Pro tip: In 2026, interactive dashboards (Power BI, Tableau, Plotly Dash) are expected. Static matplotlib plots are for EDA; production reports use interactive tools.
Q22. What is Exploratory Data Analysis (EDA) and what steps do you follow?
EDA is the process of analyzing and visualizing data to understand its structure, quality, and patterns before building models. A systematic EDA workflow:
- 1. Shape & Schema:
df.shape,df.dtypes,df.info()— understand dimensions, types, and memory. - 2. Missing Values:
df.isnull().sum()— assess data completeness. - 3. Descriptive Stats:
df.describe()— mean, std, min, max, quartiles for numerical columns. - 4. Distribution Analysis: Histograms, box plots — check for skewness, outliers, normality.

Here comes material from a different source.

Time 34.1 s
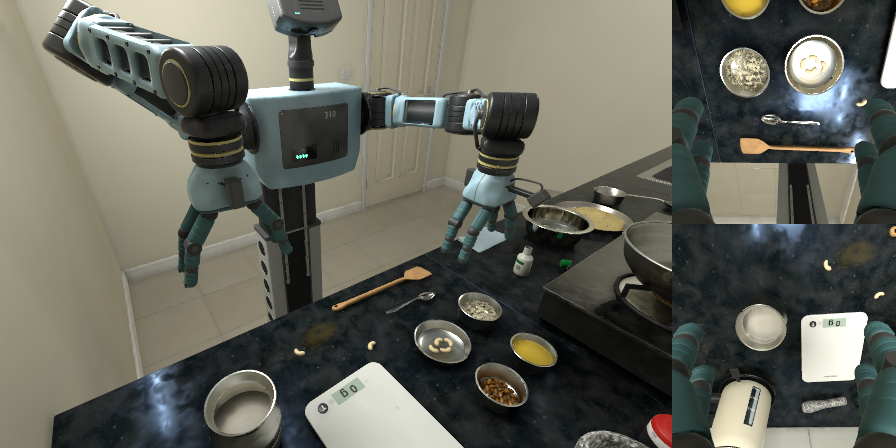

- 5. Correlation Analysis:
df.corr()+ heatmap — find feature relationships and multicollinearity. - 6. Categorical Analysis: Value counts, bar charts — check class balance.

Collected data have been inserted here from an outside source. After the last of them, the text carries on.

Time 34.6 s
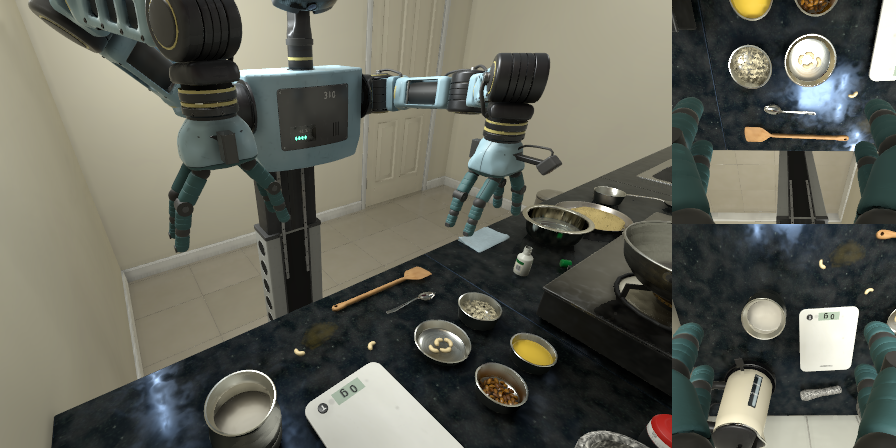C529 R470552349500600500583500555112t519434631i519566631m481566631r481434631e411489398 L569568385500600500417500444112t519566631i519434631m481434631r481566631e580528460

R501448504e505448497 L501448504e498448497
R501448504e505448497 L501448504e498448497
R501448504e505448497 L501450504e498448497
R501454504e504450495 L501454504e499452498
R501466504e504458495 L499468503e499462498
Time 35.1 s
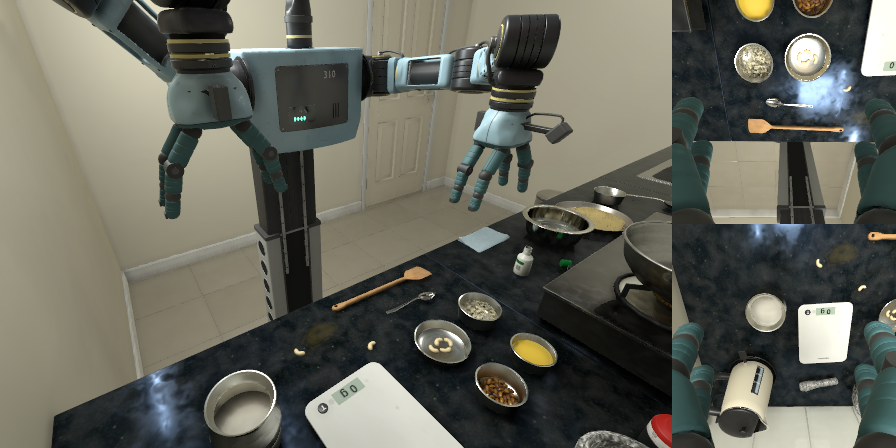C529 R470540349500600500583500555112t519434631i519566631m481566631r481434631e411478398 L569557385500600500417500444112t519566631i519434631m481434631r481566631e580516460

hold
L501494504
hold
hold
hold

- 7. Target Relationship: Visualize how each feature relates to the target variable.
Q23. What is A/B Testing and how do you design one?

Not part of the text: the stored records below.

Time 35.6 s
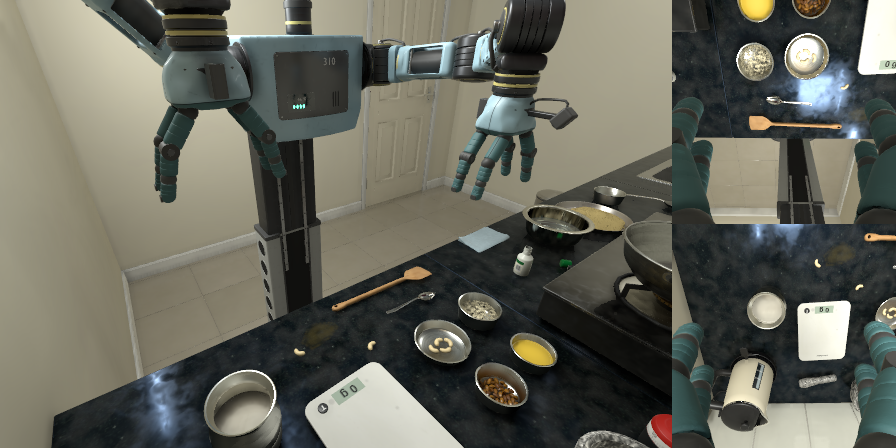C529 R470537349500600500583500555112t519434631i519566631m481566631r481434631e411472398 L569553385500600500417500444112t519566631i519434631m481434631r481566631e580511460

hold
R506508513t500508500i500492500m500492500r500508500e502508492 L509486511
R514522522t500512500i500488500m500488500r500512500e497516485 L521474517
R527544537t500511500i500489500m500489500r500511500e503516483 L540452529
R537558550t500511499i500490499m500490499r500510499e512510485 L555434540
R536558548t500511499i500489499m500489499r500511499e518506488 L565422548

A/B Testing is a controlled experiment comparing two variants (A = control, B = treatment) to measure the impact of a change on a key metric.
Steps to design a proper A/B test:
- 1. Define Hypothesis: "Changing the CTA button color from blue to green will increase click-through rate."
- 2. Choose Metric: Primary metric (CTR), guardrail metrics (revenue, bounce rate).
- 3. Calculate Sample Size: Based on MDE (Minimum Detectable Effect), significance level (alpha=0.05), and power (0.8). Use power analysis.
- 4. Randomize: Randomly assign users to control/treatment groups. Ensure no selection bias.
- 5. Run Experiment: Let it run for sufficient duration (at least 1-2 full business cycles).
- 6. Analyze: Use t-test (continuous metric) or chi-squared test (proportions) to determine statistical significance.
- 7. Decide: If p-value < 0.05 and the effect is practically meaningful, ship the change.
Q24. What are common pitfalls in A/B Testing?
- Peeking: Checking results before the experiment reaches required sample size — inflates false positive rate. Use sequential testing methods if you must check early.
- Simpson's Paradox: A trend that appears in aggregated data reverses when data is segmented by a confounding variable. Always segment by key dimensions.
- Novelty Effect: Users interact more with something new simply because it is new — not because it is better. Run tests longer to let the effect stabilize.
- Network Effects: In social products, treating users independently can be wrong — users in control and treatment groups may influence each other.
- Multiple Testing: Testing many variants or metrics simultaneously without correction leads to false discoveries. Apply Bonferroni or Holm-Bonferroni correction.
- Insufficient Power: Running tests with too few users to detect small but meaningful effects. Always do a power analysis upfront.
Q25. What is Feature Engineering and why is it important?
Feature engineering is the process of creating new input variables from raw data to improve model performance. It is often the single most impactful step in a Data Science project — the saying "garbage in, garbage out" applies directly.
Common techniques:
- Date Features: Extract day of week, month, hour, is_weekend from timestamps.
- Aggregations: Calculate rolling averages, cumulative sums, group-level statistics.
- Encoding: One-hot encoding for low-cardinality categoricals; target encoding or embedding for high-cardinality.
- Interaction Features: Multiply or combine related features (price × quantity = revenue).
- Binning: Convert continuous variables into ranges (age groups, income brackets).
- Text Features: TF-IDF, word count, sentiment scores from text columns.
- Log Transform: Reduce skewness in highly skewed distributions.
In 2026, automated feature engineering tools (Featuretools, tsfresh) help accelerate this process, but domain expertise remains irreplaceable.